Darren English Imagine Nation (Hot Shoe HSW 109)

Making his debut as leader here is the exciting young South African trumpet player, Darren English who is now resident in Atlanta, Georgia. Here, Darren and his collaborators perform an interesting mix of standards, including a deeply introspective Body And Soul, classics from the jazz repertoire, a sparkling version of Dizzy Gillespie’s Bebop, as well as four of Darren’s originals. Labels are misleading, but if pressed I would say that it is post-bop mainstream – most importantly it is exhilarating.DarrenEnglish Three of the originals are part of a suite dedicated to Nelson Mandela, although they are presented separately here. Darren’s trumpet lines are graceful, he states the original melodies with engaging simplicity before moving into thoughtful and often driving improvisations. He is ably supported throughout by the trio of Kenny Banks, Jr., piano, Billy Thornton, bass, and Chris Burroughs, drums. Tenor saxophonist Greg Tardy joins him on three titles; these are two parts of the Mandela suite and Bullet In The Gunn, one of Darren’s originals. Vocalist Carmen Bradford is heard with a very attractive take on Skylark and on a fast What A Little Moonlight Can Do (To You), which also has good solos from bass and drums. Fellow trumpeters Russell Gunn and Joe Grandsen are also on hand, particularly excitingly so on Ray Noble’s Cherokee, which ends the album in fine style. An exceptionally talented and commanding young musician who will undoubtedly have a great future.
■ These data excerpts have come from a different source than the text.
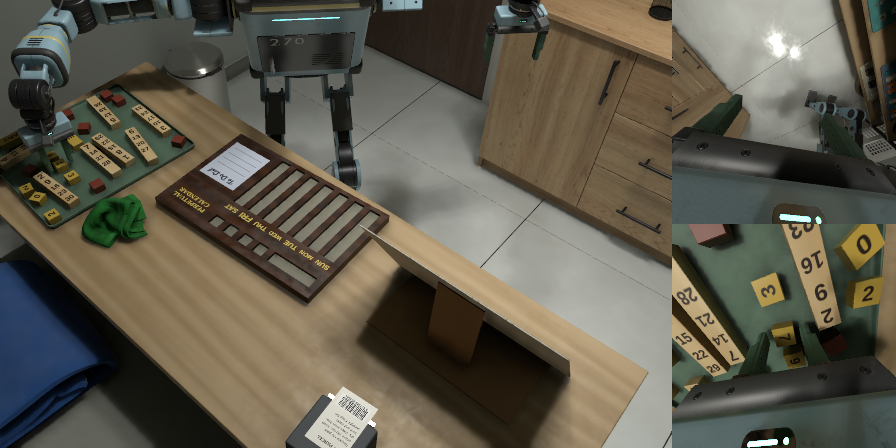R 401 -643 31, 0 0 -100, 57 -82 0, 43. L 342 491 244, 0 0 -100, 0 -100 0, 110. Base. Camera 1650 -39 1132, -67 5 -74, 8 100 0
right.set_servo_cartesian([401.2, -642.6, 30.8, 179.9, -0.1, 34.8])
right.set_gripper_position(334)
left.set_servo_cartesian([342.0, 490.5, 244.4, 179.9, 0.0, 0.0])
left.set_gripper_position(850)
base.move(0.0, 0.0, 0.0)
Kat Parra Songbook Of The Américas (JazzMa JMR 1005)

Always adventurous yet simultaneously wholly accessible, Kat Parra is a highly talented and very gifted musician. As the album title states, here she sings a selection of songs that draws upon the music of many parts of the continent. Among the songs are jazz pieces, Eddie ‛Cleanhead’ Vinson’s Four and Charlie Parker’s Au Privave, to both of which Kat has supplied lyrics (thus becoming Ever More and Wouldn’t It Be Sweet) and Betty Carter’s Please Do Something; some familiar songs from the popular repertoire, Meredith Willson’s Till There Was You and Bob Merrill’s Mambo Italiano; and songs from Peru, María Landó, Cuba, Viente Años, Argentina, Como La Cigarro and Mexico, Bésame Mucho.kat parra In addition to writing lyrics to the music of others, Kat also arranges, along with Aaron Germaine, Murray Low, David Pinto and others. The lyric for Dame La Mano is a poem by Gabriela Mistral, for which Kat has composed the music. All of these songs, familiar and lesser known, are sung with flair and ingenuity, always presenting a personal take but remaining true to the music’s origins. Singing with clarity and subtle drive, Kat turns all of these songs into vibrant demonstrations of her artistic skill. She is joined here by several musicians from the Bay Area, where she is based, among them being pianist Murray Low, trumpeter John Worley, trombonist Wayne Wallace, and bassist Marc van Wageningen. Adding to the atmosphere are Latin percussionists as well as players of flute and bandoneón. Also heard are fellow singers Patti Cathcart (along with guitarist Tuck Andress), María Márquez and Nate Pruitt. Altogether this is a delightful journey, seeing old favorites with new eyes and finding new sights to visit again.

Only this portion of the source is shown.